ELECTION PREVIEW: Proposition 102, Bail bonds
The number of people eligible to get out of jail without posting bail would nosedive under an initiative before voters this November.
Proposition 102 would allow only people arrested for their first offense and for non-violent misdemeanors to be eligible to be released from jail under a pretrial services program without posting bail.
Judges could still release people on unsecured bonds — defendants would only owe the court money if they miss their court date — but they would not be eligible for the pretrial services.
The initiative has received strong support from bail bondsmen, who have labeled the bill a savior for their industry.
“We banded together as fellow bail bond agents because we really know what does work and what has worked,” said Colorado Springs bail bondsman Bobby Brown, noting that bondsmen help ensure people out on bail show up for court.
But a slew of government agencies ranging from sheriff’s offices to county commissions and the American Civil Liberties Union have joined in opposition against the measure.
Proposition 102, opponents say, is nothing more than a money-making venture for the bail-bond industry.
“The bail bonds industry sees pretrial service programs … which have been very efficient at managing pretrial defendants, as a direct competition to their business,” said Stefanie Clarke, spokeswoman for the opposition group Citizens To Protect Colorado Communities. “Its not about public safety, it’s about profit.”
Ten Colorado counties, with 70 percent of the state’s population, have pretrial services programs, according to the non-partisan Legislative Council.
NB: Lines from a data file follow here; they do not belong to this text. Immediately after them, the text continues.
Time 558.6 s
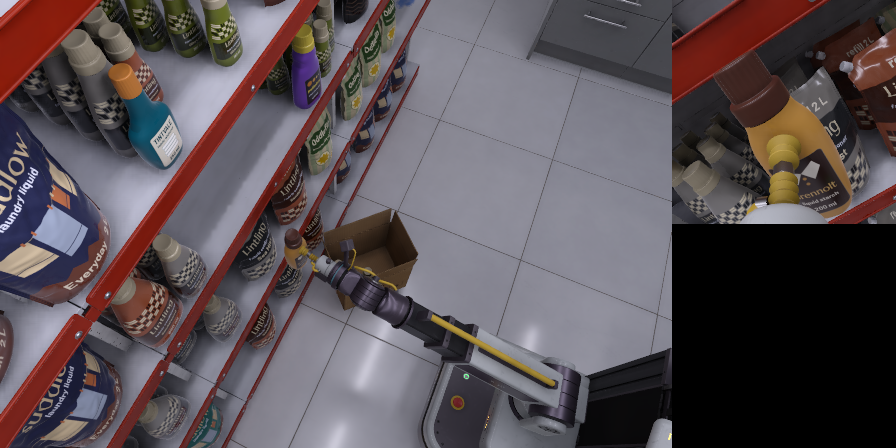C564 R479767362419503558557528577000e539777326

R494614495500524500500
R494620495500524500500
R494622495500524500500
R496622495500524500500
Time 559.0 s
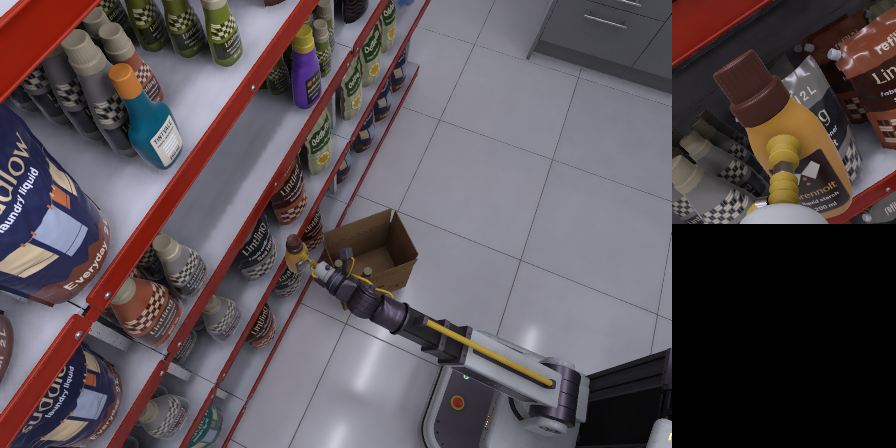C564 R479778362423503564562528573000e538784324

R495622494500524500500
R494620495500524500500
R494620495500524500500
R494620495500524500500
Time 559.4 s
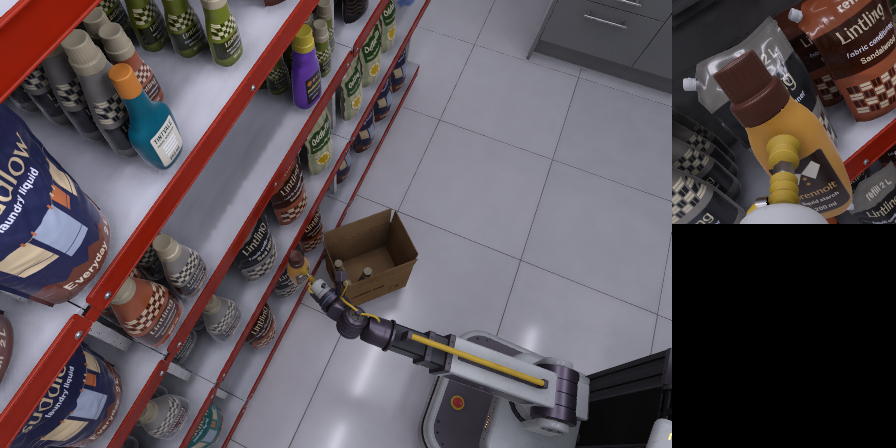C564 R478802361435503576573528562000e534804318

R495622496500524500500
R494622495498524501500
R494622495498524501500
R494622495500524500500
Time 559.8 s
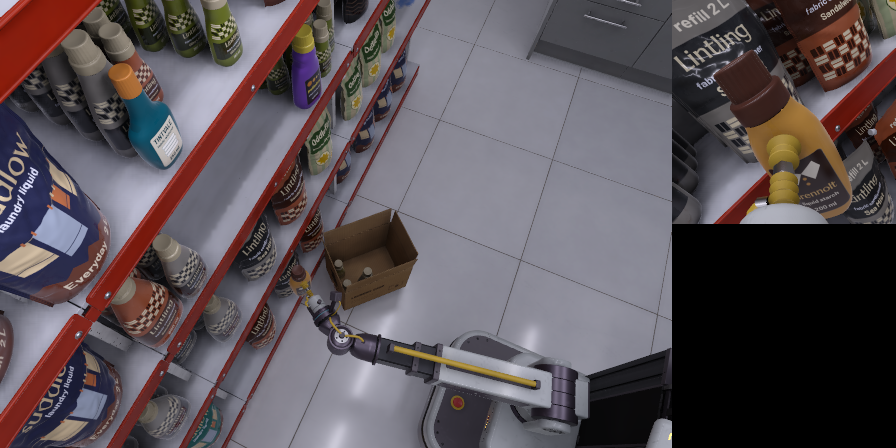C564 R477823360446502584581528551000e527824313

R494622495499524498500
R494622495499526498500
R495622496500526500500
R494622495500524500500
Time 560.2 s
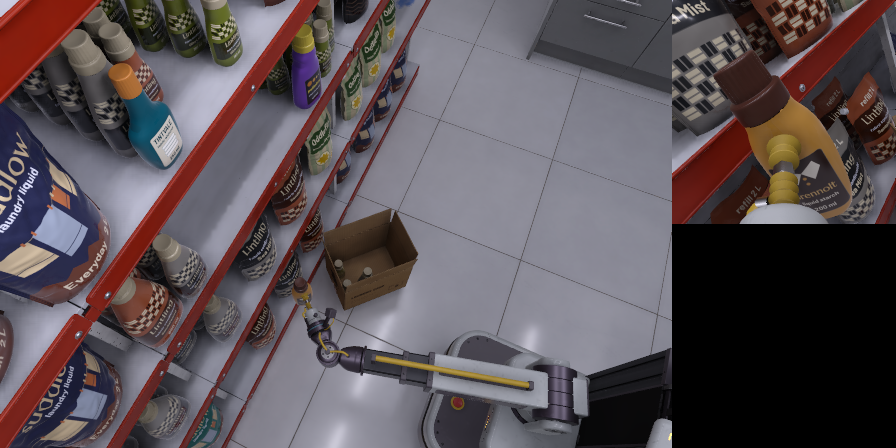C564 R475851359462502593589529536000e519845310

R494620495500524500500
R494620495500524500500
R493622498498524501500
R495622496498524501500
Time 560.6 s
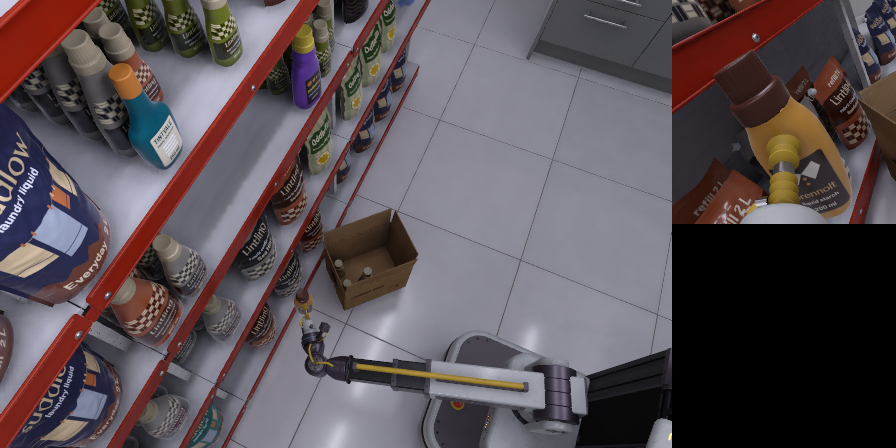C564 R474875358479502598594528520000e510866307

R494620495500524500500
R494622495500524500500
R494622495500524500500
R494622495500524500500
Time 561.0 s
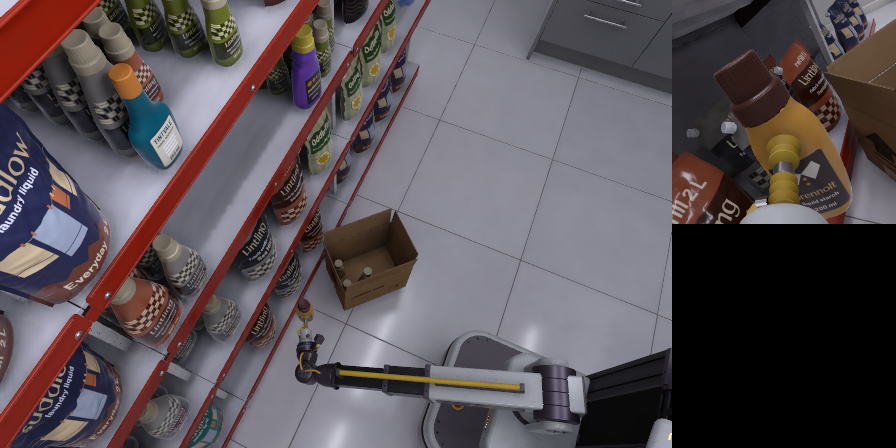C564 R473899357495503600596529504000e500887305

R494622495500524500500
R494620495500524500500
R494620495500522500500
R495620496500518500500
El Paso County does not have a pretrial services program, which supervises people released from jail, offers judges detailed defendant information and monitors defendants with GPS devices. Drug and alcohol testing has also been offered by the programs.
The Legislative Council said the proposal would cost taxpayers $2.8 million a year in increased jail costs. About 30 percent of those required to post bail to get out of jail never do, the council said. If more defendants are required to post bail, the council said, jail populations would inevitably increase.
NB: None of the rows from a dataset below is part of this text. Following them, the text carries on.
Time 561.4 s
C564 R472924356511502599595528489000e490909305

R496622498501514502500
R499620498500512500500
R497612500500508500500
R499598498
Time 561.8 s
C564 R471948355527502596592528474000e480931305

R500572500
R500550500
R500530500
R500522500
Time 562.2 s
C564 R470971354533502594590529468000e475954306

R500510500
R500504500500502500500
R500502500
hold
The council added, however, that a portion of the funding for increased jail beds could come from money currently being used to fund pretrial services programs.
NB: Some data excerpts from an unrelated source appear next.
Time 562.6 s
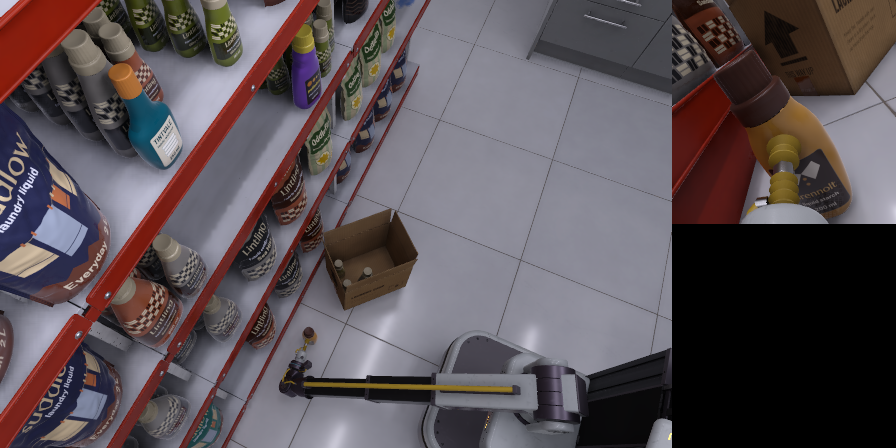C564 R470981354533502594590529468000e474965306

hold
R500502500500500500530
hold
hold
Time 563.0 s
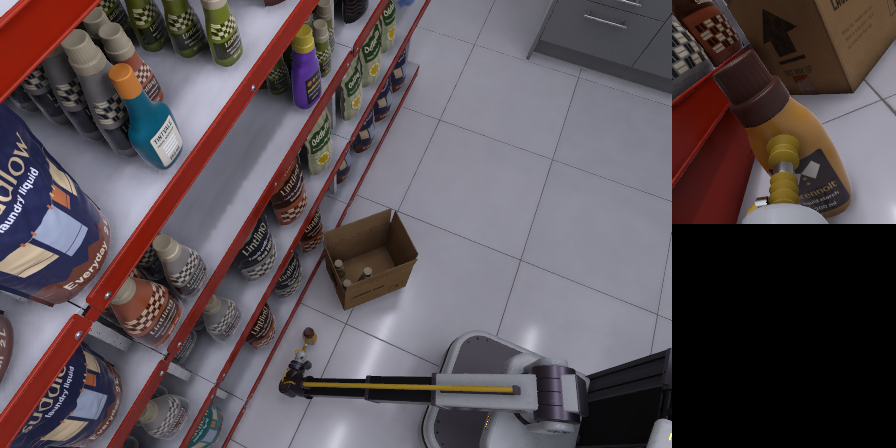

Brown said the notion that the initiative was meant to drive profits for the bail bonds industry was “a total fallacy.”
“It’s not a situation that this initiative is something that was dreamed up in order to increase the monetary gain” of the industry, Brown said. “It’s just to keep bonding alive in the state of Colorado.”
Clarke, however, said the poor would be the ones who suffer because they wouldn’t be able to post bail.
“The diversity and the bipartisan opposition to this really shows that this is an abuse of the ballot process — that this is for the benefit of one industry,” Clarke said.